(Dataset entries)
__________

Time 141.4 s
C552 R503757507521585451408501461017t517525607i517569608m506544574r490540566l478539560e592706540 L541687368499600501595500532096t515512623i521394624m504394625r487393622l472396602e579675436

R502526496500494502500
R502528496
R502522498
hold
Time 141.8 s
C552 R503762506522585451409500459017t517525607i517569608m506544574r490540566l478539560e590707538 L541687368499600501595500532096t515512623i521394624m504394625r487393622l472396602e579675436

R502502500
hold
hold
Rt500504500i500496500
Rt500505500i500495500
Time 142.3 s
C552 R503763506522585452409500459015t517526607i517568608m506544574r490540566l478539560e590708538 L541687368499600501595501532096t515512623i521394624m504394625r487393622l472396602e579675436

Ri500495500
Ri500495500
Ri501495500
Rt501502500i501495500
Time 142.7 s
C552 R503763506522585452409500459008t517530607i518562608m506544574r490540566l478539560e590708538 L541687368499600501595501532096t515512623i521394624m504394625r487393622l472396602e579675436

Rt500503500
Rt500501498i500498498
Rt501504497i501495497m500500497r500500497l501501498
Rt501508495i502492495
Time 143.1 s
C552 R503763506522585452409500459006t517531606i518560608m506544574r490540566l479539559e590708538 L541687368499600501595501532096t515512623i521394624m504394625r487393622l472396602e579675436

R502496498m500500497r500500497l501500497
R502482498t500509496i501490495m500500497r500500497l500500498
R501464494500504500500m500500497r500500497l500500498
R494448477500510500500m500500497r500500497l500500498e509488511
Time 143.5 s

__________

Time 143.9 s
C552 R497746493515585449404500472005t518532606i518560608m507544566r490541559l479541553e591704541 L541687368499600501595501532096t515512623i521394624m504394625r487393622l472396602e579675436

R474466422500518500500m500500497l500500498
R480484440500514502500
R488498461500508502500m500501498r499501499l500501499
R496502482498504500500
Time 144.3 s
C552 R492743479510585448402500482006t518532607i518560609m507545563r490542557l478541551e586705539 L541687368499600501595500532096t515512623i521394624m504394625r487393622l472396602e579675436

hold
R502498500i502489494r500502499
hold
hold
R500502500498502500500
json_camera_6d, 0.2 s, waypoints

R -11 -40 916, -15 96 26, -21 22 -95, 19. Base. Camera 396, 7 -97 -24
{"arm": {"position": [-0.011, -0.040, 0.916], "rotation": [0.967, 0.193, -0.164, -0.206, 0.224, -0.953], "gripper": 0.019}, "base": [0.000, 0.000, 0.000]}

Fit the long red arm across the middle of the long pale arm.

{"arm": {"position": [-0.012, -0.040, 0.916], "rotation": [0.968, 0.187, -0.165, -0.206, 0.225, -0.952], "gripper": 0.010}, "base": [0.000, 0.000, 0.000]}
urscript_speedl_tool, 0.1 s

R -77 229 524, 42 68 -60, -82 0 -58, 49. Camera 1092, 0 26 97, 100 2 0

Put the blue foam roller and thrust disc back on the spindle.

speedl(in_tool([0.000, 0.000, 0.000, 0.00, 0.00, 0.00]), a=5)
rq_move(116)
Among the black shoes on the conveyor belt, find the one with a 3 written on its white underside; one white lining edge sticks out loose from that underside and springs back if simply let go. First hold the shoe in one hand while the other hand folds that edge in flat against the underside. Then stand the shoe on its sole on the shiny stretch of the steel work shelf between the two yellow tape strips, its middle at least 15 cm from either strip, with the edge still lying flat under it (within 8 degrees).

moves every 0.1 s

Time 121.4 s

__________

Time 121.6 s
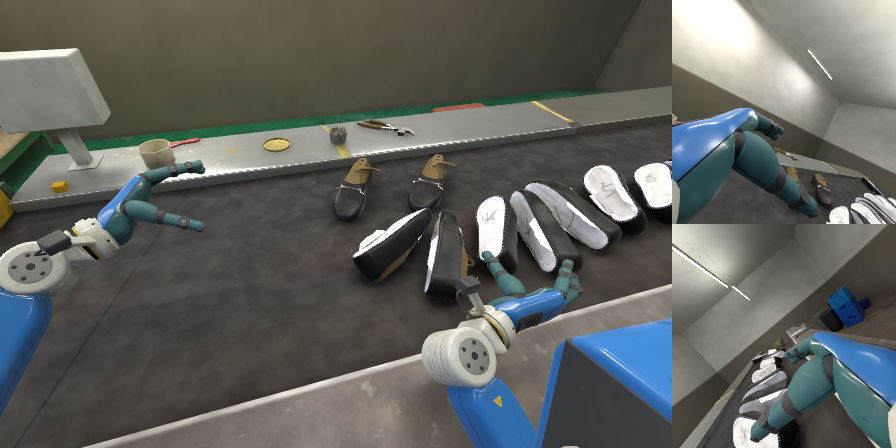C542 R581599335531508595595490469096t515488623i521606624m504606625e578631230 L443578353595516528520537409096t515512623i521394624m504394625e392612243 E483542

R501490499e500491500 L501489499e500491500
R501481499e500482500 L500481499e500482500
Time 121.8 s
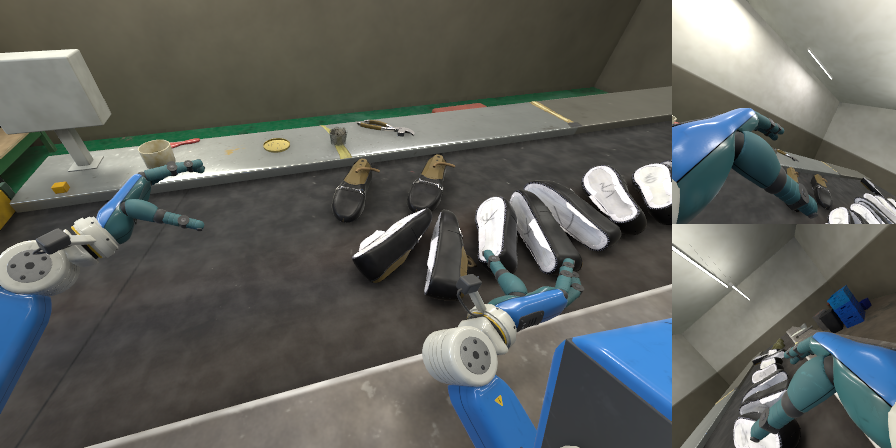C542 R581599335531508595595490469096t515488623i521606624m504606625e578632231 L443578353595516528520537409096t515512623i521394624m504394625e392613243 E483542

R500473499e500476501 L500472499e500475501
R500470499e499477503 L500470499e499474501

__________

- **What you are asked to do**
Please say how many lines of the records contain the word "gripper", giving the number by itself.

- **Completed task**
2